Table 6. Summary of experimental results.

Specimens Notation		Pcr (kN)	Py (kN)	Pmax (kN)	Pu (kN)	Δy (mm)	Δu (mm)	μ
KJ1-1	Forward	20.00	41.68	43.74	37.18	16.07	41.00	2.55
	Reverse	−20.00	−42.30	−52.20	−44.37	11.31	30.79	2.72
KJ1-2	Forward	30.00	52.65	53.70	50.17	19.31	68.76	3.56
	Reverse	−30.00	−52.01	−58.48	−57.91	18.93	67.88	3.59
KJ2-1	Forward	30.00	50.54	51.64	48.01	17.58	59.26	3.37
	Reverse	−30.00	−43.75	−50.59	−43.00	20.12	62.49	3.11
KJ2-2	Forward	30.00	53.59	56.55	53.45	22.36	65.48	3.31
	Reverse	−30.00	−46.83	−51.18	−50.19	21.81	64.57	3.29

Note: P_cr represents the test value of beam end load when the concrete in the core area of the beam-column joint cracks; P_y represents the yield load value of beam-column joints; P_max represents the peak load value of beam-column joints; P_u represents the test value of beam end load when the beam-column joint fails. The minus sign represents the reverse loading direction.

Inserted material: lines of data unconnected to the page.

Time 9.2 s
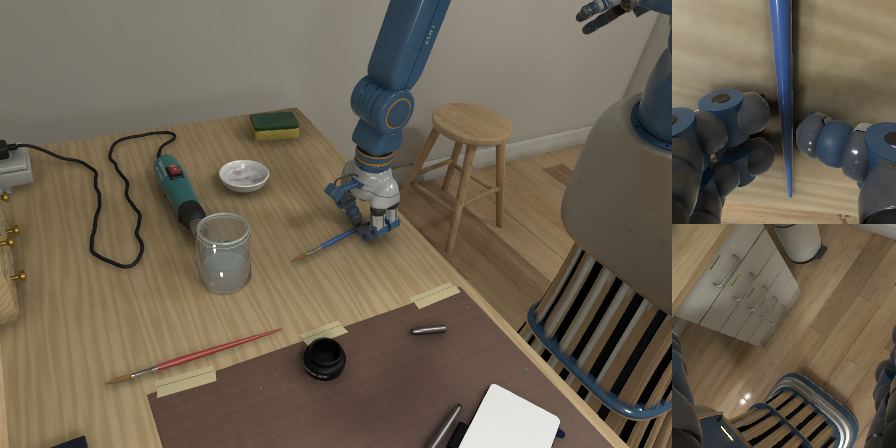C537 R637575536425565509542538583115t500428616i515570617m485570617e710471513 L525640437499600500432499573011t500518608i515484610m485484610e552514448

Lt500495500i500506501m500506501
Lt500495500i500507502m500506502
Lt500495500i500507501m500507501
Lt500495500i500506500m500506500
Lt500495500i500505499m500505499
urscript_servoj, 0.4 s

lists the characteristic values analyzed through skeleton curves. After the addition of steel fibers, the cracking load (P_cr) of KJ1-2 was significantly increased by 50%, the yield load (P_y), peak load (P_max), and ultimate load (P_u) were increased by 24.2%, 16.9%, and 32.5%, respectively. By comparing the joints KJ1-1, KJ2-1, and KJ2-2, it can be found that when the stirrup in the core area is partially or completely replaced by steel fibers, the values of P_cr, P_y, P_max, and P_u were all increased. It indicates that the steel fibers can replace the stirrup in the joint core area, demonstrating a better bearing capacity of the joint.

3.4. Ductility

Based on the energy equivalent method [30,31], the yield displacement, ultimate displacement, and displacement ductility coefficients of the four beam-column joints were obtained. The displacement ductility coefficient μ was calculated through Equation (7). As listed in Table 6, the displacement ductility coefficient μ was significantly improved by the addition of steel fibers. Compared with specimens KJ1-1, the average value of displacement ductility coefficients for forward and reverse loading of specimens KJ1-2, KJ2-1, and KJ2-2 were increased by 38.0%, 24.8%, and 32.5%, respectively. Noticeably, when the stirrups in the core area were partially or completely replaced by steel fibers, the displacement ductility coefficient significantly increased. Steel fibers can replace the stirrups in the core area with better ductility.

$$\mu ={∆}_u/{∆}_y$$

(7)

where Δ_y is the displacement of the component at yield and the yield displacement (mm); Δ_u is the displacement of the component at the time of ultimate failure, and the ultimate displacement (mm).

3.5. Energy Dissipation

Equivalent viscous damping coefficient h_e was used to analyze the energy dissipation of joints. Figure 13a schematically illustrates its calculation through Equation (8). The hysteresis curve of the specimen is decomposed into independent hysteresis loops. The larger the area surrounded by the hysteresis loop, the higher the equivalent viscous damping coefficient and the stronger the energy dissipation capacity of the structure or component.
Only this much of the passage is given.